How we decide on personal stipend size
The fund operates as a collection of fund managers who sometimes have differing views on how much to fund a grantee for.
Our general process is:
The fund manager assigned to a grant reviews the budget provided by the grantee and makes adjustments based on their understanding of the grant, the market rate for similar work and other factors.
The grant size is then reviewed by the fund chair (Asya Bergal) and the director of EA Funds (Caleb Parikh).
One heuristic we commonly use (especially for new, unproven grantees) is to offer roughly 70% of what we anticipate the grantee would earn in an industry role. We want to compensate people fairly and allow them to transition to impactful work without making huge sacrifices, while conserving our funding and discouraging grifters. A relatively common procedure for fund managers to use to decide how much to fund a grantee (assuming a fund manager has already decided they’re overall worth funding), is to:
Calculate what we expect the grantee would earn for similar work in an industry role (in the location they’re planning on performing the grant activity).
Look at the amount of funding the applicant has requested, and see if that amount differs significantly from 70% of their industry salary.
If it doesn’t differ significantly, make the grant with the requested number.
If it does differ significantly, consider adjusting the grant upwards or downwards, taking into account other factors that would affect what an appropriate funding ask would be, e.g. their pre-existing track record. (We’re more likely to adjust a grant downwards if we think the requested amount is too high, than upwards if we think the requested amount is too low).

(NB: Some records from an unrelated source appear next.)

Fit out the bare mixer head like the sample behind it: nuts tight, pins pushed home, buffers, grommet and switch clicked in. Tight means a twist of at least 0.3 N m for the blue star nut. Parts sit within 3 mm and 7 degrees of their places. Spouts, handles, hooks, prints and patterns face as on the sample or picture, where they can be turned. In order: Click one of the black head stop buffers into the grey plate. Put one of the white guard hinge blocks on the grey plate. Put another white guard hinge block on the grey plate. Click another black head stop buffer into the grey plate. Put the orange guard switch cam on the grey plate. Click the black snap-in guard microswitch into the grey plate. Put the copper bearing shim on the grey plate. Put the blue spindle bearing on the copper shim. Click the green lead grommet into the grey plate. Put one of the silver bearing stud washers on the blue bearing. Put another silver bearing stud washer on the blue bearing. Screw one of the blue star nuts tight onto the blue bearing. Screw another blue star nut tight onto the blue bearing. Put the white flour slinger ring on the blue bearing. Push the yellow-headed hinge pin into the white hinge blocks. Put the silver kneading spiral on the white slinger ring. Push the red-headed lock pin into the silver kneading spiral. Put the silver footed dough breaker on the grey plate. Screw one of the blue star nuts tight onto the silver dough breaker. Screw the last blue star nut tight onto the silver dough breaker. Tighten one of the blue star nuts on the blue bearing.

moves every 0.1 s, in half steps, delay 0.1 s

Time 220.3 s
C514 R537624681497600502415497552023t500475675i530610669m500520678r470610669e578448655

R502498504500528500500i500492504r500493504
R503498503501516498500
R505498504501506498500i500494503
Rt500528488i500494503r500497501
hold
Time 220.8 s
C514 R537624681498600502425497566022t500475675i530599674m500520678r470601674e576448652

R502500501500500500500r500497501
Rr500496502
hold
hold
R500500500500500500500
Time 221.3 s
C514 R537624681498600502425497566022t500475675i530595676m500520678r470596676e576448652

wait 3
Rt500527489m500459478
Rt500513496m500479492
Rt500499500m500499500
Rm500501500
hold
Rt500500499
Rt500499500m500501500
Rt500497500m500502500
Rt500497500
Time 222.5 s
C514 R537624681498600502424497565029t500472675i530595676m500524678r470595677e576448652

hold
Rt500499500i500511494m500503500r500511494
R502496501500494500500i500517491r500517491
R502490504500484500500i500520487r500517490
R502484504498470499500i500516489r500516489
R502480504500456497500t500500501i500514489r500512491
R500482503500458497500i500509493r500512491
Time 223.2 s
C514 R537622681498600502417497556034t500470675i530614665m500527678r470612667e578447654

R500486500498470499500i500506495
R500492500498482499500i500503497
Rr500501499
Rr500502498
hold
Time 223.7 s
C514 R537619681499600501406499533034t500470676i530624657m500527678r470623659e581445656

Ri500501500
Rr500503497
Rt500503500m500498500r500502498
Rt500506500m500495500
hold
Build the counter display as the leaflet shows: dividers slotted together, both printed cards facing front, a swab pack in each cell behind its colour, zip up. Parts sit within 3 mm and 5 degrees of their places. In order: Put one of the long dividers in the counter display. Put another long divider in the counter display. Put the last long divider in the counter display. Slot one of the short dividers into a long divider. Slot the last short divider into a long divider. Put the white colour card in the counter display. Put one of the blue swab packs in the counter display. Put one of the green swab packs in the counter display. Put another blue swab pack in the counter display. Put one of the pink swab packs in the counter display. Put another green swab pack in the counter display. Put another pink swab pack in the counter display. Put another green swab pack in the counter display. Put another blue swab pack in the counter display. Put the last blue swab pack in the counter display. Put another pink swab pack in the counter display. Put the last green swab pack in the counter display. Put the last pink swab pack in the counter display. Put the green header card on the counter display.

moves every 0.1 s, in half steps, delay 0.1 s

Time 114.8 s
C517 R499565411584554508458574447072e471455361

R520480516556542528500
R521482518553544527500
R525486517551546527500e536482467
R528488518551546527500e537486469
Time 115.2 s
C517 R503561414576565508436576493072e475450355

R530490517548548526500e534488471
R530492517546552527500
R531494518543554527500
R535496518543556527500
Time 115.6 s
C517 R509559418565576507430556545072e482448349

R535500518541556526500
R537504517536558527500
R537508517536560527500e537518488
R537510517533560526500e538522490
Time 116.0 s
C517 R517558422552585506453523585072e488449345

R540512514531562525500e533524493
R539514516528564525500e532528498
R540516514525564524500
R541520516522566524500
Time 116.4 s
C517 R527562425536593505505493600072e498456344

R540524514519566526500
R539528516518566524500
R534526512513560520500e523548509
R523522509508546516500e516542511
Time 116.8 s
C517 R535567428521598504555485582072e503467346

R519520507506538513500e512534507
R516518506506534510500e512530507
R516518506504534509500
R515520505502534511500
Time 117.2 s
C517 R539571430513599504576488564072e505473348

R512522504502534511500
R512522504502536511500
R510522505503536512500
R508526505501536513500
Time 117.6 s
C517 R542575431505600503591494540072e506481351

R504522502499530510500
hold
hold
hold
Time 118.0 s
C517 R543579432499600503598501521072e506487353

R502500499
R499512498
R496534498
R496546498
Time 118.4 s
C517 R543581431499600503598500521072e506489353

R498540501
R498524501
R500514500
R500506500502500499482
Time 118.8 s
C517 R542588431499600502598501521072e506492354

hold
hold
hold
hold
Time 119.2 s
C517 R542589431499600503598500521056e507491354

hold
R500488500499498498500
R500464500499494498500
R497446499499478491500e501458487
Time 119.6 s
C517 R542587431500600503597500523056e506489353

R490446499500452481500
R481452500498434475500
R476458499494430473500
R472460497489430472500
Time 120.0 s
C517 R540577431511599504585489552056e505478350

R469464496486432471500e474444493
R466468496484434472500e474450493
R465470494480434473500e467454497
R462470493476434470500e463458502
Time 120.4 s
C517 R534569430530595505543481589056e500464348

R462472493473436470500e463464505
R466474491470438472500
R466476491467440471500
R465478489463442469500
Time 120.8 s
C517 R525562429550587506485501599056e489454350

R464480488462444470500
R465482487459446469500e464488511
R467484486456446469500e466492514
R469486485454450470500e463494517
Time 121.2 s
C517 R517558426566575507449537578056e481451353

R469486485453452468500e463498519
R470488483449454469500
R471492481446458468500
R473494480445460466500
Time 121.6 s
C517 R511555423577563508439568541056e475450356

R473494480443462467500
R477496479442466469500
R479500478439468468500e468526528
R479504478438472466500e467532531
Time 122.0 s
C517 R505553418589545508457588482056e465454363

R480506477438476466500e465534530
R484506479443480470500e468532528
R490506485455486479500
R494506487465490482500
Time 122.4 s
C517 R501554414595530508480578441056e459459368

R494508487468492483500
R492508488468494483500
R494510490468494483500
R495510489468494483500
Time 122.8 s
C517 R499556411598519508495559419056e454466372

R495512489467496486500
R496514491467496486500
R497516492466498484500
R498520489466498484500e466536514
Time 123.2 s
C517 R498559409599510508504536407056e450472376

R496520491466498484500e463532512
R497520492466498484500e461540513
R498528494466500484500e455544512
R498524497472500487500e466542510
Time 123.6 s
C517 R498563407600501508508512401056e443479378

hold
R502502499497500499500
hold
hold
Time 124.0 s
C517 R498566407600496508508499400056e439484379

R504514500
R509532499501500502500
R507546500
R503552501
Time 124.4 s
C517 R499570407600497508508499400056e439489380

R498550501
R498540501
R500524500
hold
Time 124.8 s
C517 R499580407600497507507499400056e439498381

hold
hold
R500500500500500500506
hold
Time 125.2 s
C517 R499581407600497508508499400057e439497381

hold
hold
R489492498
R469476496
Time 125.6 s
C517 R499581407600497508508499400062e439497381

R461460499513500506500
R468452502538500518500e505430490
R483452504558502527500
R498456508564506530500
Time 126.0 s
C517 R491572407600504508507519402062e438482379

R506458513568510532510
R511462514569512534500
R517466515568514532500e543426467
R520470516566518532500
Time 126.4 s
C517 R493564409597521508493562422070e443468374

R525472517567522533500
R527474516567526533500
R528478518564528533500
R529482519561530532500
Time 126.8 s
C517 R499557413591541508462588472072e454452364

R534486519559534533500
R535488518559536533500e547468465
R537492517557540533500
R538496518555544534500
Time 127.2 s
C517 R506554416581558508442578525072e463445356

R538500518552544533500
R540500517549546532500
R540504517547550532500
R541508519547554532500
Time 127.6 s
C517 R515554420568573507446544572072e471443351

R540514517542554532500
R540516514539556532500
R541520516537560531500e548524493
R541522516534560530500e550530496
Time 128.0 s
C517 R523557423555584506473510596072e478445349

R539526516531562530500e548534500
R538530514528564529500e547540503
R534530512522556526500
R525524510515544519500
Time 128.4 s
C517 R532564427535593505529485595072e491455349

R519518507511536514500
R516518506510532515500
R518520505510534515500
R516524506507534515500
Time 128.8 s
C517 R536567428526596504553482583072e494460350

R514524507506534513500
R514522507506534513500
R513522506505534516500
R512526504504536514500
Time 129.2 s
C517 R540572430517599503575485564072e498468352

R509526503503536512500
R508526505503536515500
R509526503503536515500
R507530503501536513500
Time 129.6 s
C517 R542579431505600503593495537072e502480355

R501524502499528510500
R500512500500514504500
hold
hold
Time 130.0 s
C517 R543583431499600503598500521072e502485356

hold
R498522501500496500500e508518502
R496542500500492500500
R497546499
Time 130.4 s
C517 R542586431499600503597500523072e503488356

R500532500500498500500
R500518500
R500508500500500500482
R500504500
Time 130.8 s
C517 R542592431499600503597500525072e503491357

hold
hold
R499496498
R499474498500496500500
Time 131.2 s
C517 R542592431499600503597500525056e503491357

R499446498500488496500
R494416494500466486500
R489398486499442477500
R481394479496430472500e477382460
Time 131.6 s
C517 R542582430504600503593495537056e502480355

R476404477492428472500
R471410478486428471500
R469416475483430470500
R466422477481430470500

Appendix: Eligibility criteria for LTFF grants
(Our legal team requested that we include this section; it was written by Caleb Parikh.)
Generally, our grants fulfil one of the following additional criteria:
Appendix: Special note on upskilling grants
(Our legal team requested that we include this section.)
One of LTFF’s overall charitable purposes is to encourage qualified and thoughtful individuals to think about and find solutions for global catastrophic risks, such as advanced artificial intelligence. We do this by funding such individuals to research issues like AI alignment so that they become more knowledgeable in and/or potentially change their career path to fully invest in these issues.